Marlow then heads out of the lower station towards the company's central station by foot. He notices on his journey the fact that there were "paths everywhere; a stamped-in network of paths spreading over the empty land. The population had cleared out a long time ago." There were "several abandoned villages" (p. 2204). This again shows how the white men have affected the way of Africa and it's inhabitants. They forced the Africans out of their homes to recede deeper into the wilderness.

 

Once he reaches the central station Marlow begins to come to terms with more of what is Africa, as he is getting deeper in the heart of it. He notices that there is "a great silence around and above." This signifies the fact that it is uncivilized, and thus there is none of the hub-bub of traffic and industry that pollutes the civilized countries with noise. Africa is just the wilderness and its inhabitants in harmony with one another. The only noise heard is every once in a while "the tremor of far-off drums...a sound weird, appealing, suggestive, and wild" (p.2205). Maslow notices how this very primitive sound is very powerful and appeals to the primitive emotions found inside himself. He is beginning to understand that he might have come from a place like this once, and can still somehow feel it in his inheritance.

 

He begins to understand this primitive past contained within the inner walls of Africa when he begins traveling once again further up the Congo River. "Going up the river arms was like traveling back to the earliest beginnings of the world, when vegetation rioted on the earth and the big trees were kings. An empty stream, a great silence, and impenetrable forest. The long stretches of the waterway ran on, deserted, into the gloom of the overshadowed distances" (p. 2214 & 2215). Marlow can feel the landscape begin to pull at the primitive man found within his civilized shell. It is trying to bring it back out. Marlow and the others were going into this primitive self because they were "accustomed to look on the shackled form of a conquered monster, but there [the Congo River in Africa] you could look at a thing monstrous and free" (p. 2216). Africa was indeed free of the restraints placed upon man and the earth in an industrialized and civilized world. Here, in Africa, man was free to be the very core of himself in a free, living, breathing wilderness.

 

Marlow does describe the land as darkness a lot, as the title Heart Of Darkness implies, but I feel it is only the darkness of what once used to be for the white man. I believe this darkness was put there to show the vanity of the white conquerors. It was put there to show their untrue belief of superiority to the black man because they were "civilized" and the blacks were "uncivilized" like men in the dark ages.
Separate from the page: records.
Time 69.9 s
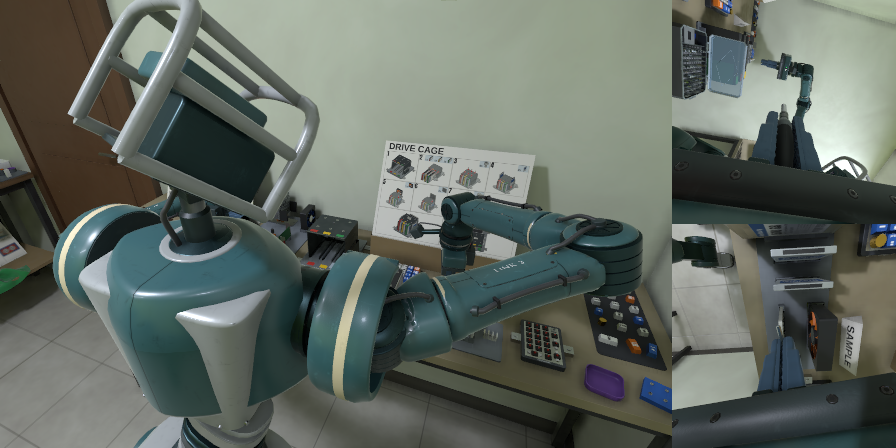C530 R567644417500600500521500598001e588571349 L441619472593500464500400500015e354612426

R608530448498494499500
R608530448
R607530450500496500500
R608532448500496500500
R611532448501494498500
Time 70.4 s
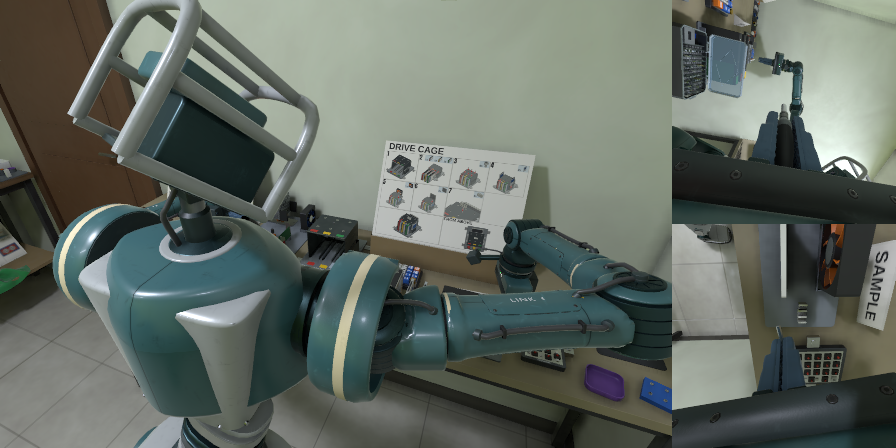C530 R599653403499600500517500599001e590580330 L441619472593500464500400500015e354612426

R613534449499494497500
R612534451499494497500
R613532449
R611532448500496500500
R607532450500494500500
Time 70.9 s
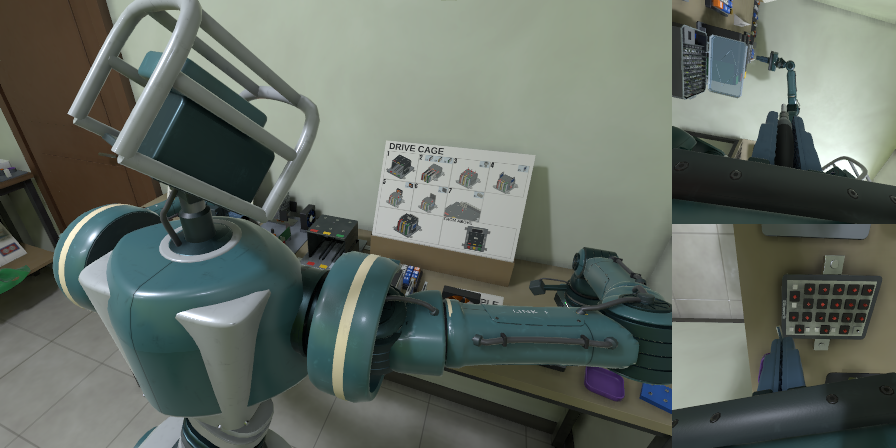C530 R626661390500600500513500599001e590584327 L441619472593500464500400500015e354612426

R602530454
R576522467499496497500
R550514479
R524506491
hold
I don't believe the intention of the author was to paint Africa as a place of hidden evil and savagery. He was just trying to show that this might have been where the white man once came from, but had long ago forgotten, and thus the memory is a very faint memory lost in the darkness of a very distant past in the white man's culture. In Africa, however, the White Man confronts his primitive nature once again as he once again re-enters into this long forgotten darkness and finds his true inner nature. He is not unlike the black man when it comes down to it. The situation has the only real difference in their conduct, not the nature of the people. The white man has the civilized environment as his influence while the Africans have the wilderness as their environment. Marlow and Kurtz are the ones in the story who truly realize this fact, and it shows in their behavior and actions, and it shows in their descriptions of the landscape and the African people.